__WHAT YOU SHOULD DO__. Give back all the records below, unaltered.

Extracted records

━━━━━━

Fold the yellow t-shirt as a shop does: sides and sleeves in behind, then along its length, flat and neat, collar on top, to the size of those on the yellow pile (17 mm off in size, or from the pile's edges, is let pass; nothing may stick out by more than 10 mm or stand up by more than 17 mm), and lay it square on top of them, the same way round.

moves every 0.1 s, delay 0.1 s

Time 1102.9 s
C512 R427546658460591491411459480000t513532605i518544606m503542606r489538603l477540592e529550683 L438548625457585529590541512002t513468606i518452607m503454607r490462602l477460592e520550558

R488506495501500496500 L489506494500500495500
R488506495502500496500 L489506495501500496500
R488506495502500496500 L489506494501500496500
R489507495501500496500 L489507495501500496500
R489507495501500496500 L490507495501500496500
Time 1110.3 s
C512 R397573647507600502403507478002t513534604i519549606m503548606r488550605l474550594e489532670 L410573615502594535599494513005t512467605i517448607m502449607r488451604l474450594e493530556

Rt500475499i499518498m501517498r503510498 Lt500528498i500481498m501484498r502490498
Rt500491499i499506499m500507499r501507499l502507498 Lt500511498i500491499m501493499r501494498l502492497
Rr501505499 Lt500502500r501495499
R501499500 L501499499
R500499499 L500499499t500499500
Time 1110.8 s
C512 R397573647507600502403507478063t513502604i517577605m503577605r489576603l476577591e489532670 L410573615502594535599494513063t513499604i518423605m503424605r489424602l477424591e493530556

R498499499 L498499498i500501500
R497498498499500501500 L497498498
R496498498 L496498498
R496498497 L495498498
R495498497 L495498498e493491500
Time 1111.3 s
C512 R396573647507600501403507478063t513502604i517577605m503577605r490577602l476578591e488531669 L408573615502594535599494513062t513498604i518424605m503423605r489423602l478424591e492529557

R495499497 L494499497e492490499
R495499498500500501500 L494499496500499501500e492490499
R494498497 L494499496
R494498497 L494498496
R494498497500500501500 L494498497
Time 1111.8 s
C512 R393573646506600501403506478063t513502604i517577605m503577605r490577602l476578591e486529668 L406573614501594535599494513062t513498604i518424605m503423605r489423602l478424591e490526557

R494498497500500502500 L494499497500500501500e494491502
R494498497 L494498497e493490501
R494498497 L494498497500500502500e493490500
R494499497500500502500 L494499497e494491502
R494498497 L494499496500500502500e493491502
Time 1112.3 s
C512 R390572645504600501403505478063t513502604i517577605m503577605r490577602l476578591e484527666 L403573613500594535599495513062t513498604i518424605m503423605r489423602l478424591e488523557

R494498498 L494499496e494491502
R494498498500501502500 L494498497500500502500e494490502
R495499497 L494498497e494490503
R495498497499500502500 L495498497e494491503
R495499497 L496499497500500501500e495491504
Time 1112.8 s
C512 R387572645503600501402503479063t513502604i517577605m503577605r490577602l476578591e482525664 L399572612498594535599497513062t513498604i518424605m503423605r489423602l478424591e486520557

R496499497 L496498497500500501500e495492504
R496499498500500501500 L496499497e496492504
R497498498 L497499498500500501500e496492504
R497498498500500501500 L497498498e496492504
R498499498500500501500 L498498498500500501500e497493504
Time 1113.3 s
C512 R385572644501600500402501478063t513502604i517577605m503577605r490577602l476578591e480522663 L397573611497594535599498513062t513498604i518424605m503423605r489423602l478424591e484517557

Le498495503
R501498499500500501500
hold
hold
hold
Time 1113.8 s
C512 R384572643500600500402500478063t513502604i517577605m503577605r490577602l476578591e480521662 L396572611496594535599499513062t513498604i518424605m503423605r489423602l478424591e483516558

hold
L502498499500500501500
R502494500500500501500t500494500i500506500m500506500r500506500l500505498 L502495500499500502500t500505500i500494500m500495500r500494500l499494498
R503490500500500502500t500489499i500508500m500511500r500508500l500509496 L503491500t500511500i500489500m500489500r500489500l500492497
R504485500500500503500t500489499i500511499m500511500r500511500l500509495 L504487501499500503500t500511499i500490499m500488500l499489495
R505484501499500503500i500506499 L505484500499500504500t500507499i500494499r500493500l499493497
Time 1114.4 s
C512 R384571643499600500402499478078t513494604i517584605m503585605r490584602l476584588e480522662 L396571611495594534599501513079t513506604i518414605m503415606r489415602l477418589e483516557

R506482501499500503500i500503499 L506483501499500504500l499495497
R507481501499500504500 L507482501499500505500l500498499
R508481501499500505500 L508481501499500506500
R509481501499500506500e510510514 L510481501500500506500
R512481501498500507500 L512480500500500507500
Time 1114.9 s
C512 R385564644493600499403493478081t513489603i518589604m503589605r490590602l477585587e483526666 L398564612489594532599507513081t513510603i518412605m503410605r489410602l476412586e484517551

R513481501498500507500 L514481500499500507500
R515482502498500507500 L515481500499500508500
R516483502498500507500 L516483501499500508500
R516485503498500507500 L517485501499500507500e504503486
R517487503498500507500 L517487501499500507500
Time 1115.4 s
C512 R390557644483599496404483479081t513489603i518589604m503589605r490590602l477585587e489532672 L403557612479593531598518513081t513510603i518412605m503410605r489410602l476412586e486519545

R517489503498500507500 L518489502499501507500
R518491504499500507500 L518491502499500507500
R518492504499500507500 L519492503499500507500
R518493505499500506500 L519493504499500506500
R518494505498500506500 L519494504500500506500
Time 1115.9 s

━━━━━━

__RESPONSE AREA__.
Fold the yellow t-shirt as a shop does: sides and sleeves in behind, then along its length, flat and neat, collar on top, to the size of those on the yellow pile (17 mm off in size, or from the pile's edges, is let pass; nothing may stick out by more than 10 mm or stand up by more than 17 mm), and lay it square on top of them, the same way round.

moves every 0.1 s, delay 0.1 s

Time 1102.9 s
C512 R427546658460591491411459480000t513532605i518544606m503542606r489538603l477540592e529550683 L438548625457585529590541512002t513468606i518452607m503454607r490462602l477460592e520550558

R488506495501500496500 L489506494500500495500
R488506495502500496500 L489506495501500496500
R488506495502500496500 L489506494501500496500
R489507495501500496500 L489507495501500496500
R489507495501500496500 L490507495501500496500
Time 1110.3 s
C512 R397573647507600502403507478002t513534604i519549606m503548606r488550605l474550594e489532670 L410573615502594535599494513005t512467605i517448607m502449607r488451604l474450594e493530556

Rt500475499i499518498m501517498r503510498 Lt500528498i500481498m501484498r502490498
Rt500491499i499506499m500507499r501507499l502507498 Lt500511498i500491499m501493499r501494498l502492497
Rr501505499 Lt500502500r501495499
R501499500 L501499499
R500499499 L500499499t500499500
Time 1110.8 s
C512 R397573647507600502403507478063t513502604i517577605m503577605r489576603l476577591e489532670 L410573615502594535599494513063t513499604i518423605m503424605r489424602l477424591e493530556

R498499499 L498499498i500501500
R497498498499500501500 L497498498
R496498498 L496498498
R496498497 L495498498
R495498497 L495498498e493491500
Time 1111.3 s
C512 R396573647507600501403507478063t513502604i517577605m503577605r490577602l476578591e488531669 L408573615502594535599494513062t513498604i518424605m503423605r489423602l478424591e492529557

R495499497 L494499497e492490499
R495499498500500501500 L494499496500499501500e492490499
R494498497 L494499496
R494498497 L494498496
R494498497500500501500 L494498497
Time 1111.8 s
C512 R393573646506600501403506478063t513502604i517577605m503577605r490577602l476578591e486529668 L406573614501594535599494513062t513498604i518424605m503423605r489423602l478424591e490526557

R494498497500500502500 L494499497500500501500e494491502
R494498497 L494498497e493490501
R494498497 L494498497500500502500e493490500
R494499497500500502500 L494499497e494491502
R494498497 L494499496500500502500e493491502
Time 1112.3 s
C512 R390572645504600501403505478063t513502604i517577605m503577605r490577602l476578591e484527666 L403573613500594535599495513062t513498604i518424605m503423605r489423602l478424591e488523557

R494498498 L494499496e494491502
R494498498500501502500 L494498497500500502500e494490502
R495499497 L494498497e494490503
R495498497499500502500 L495498497e494491503
R495499497 L496499497500500501500e495491504
Time 1112.8 s
C512 R387572645503600501402503479063t513502604i517577605m503577605r490577602l476578591e482525664 L399572612498594535599497513062t513498604i518424605m503423605r489423602l478424591e486520557

R496499497 L496498497500500501500e495492504
R496499498500500501500 L496499497e496492504
R497498498 L497499498500500501500e496492504
R497498498500500501500 L497498498e496492504
R498499498500500501500 L498498498500500501500e497493504
Time 1113.3 s
C512 R385572644501600500402501478063t513502604i517577605m503577605r490577602l476578591e480522663 L397573611497594535599498513062t513498604i518424605m503423605r489423602l478424591e484517557

Le498495503
R501498499500500501500
hold
hold
hold
Time 1113.8 s
C512 R384572643500600500402500478063t513502604i517577605m503577605r490577602l476578591e480521662 L396572611496594535599499513062t513498604i518424605m503423605r489423602l478424591e483516558

hold
L502498499500500501500
R502494500500500501500t500494500i500506500m500506500r500506500l500505498 L502495500499500502500t500505500i500494500m500495500r500494500l499494498
R503490500500500502500t500489499i500508500m500511500r500508500l500509496 L503491500t500511500i500489500m500489500r500489500l500492497
R504485500500500503500t500489499i500511499m500511500r500511500l500509495 L504487501499500503500t500511499i500490499m500488500l499489495
R505484501499500503500i500506499 L505484500499500504500t500507499i500494499r500493500l499493497
Time 1114.4 s
C512 R384571643499600500402499478078t513494604i517584605m503585605r490584602l476584588e480522662 L396571611495594534599501513079t513506604i518414605m503415606r489415602l477418589e483516557

R506482501499500503500i500503499 L506483501499500504500l499495497
R507481501499500504500 L507482501499500505500l500498499
R508481501499500505500 L508481501499500506500
R509481501499500506500e510510514 L510481501500500506500
R512481501498500507500 L512480500500500507500
Time 1114.9 s
C512 R385564644493600499403493478081t513489603i518589604m503589605r490590602l477585587e483526666 L398564612489594532599507513081t513510603i518412605m503410605r489410602l476412586e484517551

R513481501498500507500 L514481500499500507500
R515482502498500507500 L515481500499500508500
R516483502498500507500 L516483501499500508500
R516485503498500507500 L517485501499500507500e504503486
R517487503498500507500 L517487501499500507500
Time 1115.4 s
C512 R390557644483599496404483479081t513489603i518589604m503589605r490590602l477585587e489532672 L403557612479593531598518513081t513510603i518412605m503410605r489410602l476412586e486519545

R517489503498500507500 L518489502499501507500
R518491504499500507500 L518491502499500507500
R518492504499500507500 L519492503499500507500
R518493505499500506500 L519493504499500506500
R518494505498500506500 L519494504500500506500
Time 1115.9 s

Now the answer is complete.